Given the breadth and depth of the topics to be discussed, officials expect the meeting to continue into the night. One of the most intense discussions will be discussions about Russia and its forces assembled on the Ukrainian border. Diplomats hope that leaders will put their phones aside and have a frank conversation during lunch on how to respond to Vladimir Putin’s provocation.
The European Commission has been discussing with member states Allies including the United States Because it considers how to prevent Russia from escalating the situation. Brussels has prepared an options document containing a wide range of potential sanctions that can be deployed.
However, given the general uncertainty about what Putin will do next, diplomats are not expected to discuss specific measures in detail today. In order to punish Putin’s actions, capitals of various countries also have differences in how much economic pain they are willing to endure.
Possible sanctions According to people familiar with the matter, the scope of Brussels’ exploration ranges from the most extreme, such as disconnecting Russian banks from the Swift global network, to sanctions against Russian private sector banks.
Other options include restricting the export of certain technologies to Russia and more familiar steps, such as imposing individual sanctions on more oligarchs. (These options are consistent with Washington’s practice consider.) The committee declined to comment.

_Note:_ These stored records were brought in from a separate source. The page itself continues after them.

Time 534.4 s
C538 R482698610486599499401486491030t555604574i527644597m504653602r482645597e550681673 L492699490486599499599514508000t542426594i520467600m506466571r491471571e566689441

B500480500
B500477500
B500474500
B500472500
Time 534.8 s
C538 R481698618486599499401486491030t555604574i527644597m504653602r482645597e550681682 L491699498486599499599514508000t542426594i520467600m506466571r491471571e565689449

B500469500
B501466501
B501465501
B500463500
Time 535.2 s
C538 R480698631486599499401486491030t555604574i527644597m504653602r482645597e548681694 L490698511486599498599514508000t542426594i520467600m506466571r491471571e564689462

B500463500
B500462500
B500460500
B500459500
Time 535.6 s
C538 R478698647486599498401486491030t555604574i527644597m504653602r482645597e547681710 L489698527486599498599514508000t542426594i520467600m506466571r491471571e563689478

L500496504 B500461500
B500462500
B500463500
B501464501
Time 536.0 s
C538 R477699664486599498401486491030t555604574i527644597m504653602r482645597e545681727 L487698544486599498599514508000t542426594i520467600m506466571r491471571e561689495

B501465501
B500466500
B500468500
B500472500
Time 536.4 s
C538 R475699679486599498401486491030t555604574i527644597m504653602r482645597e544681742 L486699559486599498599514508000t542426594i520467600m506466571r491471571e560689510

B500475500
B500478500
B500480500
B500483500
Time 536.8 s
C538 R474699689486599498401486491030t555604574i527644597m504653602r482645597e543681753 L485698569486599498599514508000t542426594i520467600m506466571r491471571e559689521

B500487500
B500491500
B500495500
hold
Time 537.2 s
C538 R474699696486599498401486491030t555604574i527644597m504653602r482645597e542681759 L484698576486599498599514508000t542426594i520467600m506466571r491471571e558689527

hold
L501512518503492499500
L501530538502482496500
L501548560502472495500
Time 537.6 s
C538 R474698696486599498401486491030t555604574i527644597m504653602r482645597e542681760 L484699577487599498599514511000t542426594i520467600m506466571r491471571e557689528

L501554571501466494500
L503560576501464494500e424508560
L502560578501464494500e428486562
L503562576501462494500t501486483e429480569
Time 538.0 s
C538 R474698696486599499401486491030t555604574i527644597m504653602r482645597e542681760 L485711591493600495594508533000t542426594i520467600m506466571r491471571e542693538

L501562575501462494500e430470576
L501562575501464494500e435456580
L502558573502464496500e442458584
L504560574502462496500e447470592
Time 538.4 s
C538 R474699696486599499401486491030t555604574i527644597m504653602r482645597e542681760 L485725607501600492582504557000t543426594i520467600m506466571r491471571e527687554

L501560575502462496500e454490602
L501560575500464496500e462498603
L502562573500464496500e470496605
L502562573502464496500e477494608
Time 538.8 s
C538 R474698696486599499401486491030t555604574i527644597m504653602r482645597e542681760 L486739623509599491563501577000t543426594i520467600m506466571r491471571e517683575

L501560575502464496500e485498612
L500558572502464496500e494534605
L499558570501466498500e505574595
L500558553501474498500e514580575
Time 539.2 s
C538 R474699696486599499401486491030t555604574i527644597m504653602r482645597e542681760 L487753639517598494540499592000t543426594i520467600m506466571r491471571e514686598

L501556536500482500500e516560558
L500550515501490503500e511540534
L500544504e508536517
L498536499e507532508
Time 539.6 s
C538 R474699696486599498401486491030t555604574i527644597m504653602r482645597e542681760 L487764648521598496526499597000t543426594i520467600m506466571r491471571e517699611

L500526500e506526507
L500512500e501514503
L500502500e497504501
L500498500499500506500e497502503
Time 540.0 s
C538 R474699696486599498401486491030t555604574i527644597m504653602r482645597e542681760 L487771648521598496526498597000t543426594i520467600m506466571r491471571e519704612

Kiev fears that Europeans have missed the point of deterrence. President Volodymyr Zelensky, who met with EU leaders yesterday, said that the EU needs to fully explain the consequences of the attack to Putin, rather than punish him afterwards.
“For us, it is important to apply them before the conflict and not after the conflict… This basically makes them meaningless,” he told reporters last night. “We have been fighting for eight years. We understand that they can only become a preventive mechanism if sanctions are imposed before an armed conflict.”
Ukraine is just one of many topics that leaders will discuss in Brussels. Here are some others:
Epidemic restrictions: Leaders are expected to discuss the surge in Covid-19 infections and the latest measures taken against Omicron variants. On the eve of the summit, Italy did not notify in advance of the new measures requiring even vaccinated travelers to be tested for the new coronavirus before entering the country, which angered member states and the committee.
Energy and carbon market: Leaders will again discuss rising energy prices and the committee’s latest proposals-including Long-term prohibition Natural gas contracts-and the suspicion of market manipulation, this is also related to the EU’s emissions trading system.
inflation: The Eurozone dinner with ECB President Christine Lagarde may see leaders lingering on the topic of rising inflation (see more below). Reforms of the banking union, capital market union, and eurozone fiscal rules are also on the agenda-and there is no consensus on any of them.
Mark Rutte attended this morning’s EU leaders’ summit and touted a new domestic alliance that would provide the Dutch leader with something he rarely enjoyed: an open pro-EU, progressive majority, wrote Merlin Khan In Brussels.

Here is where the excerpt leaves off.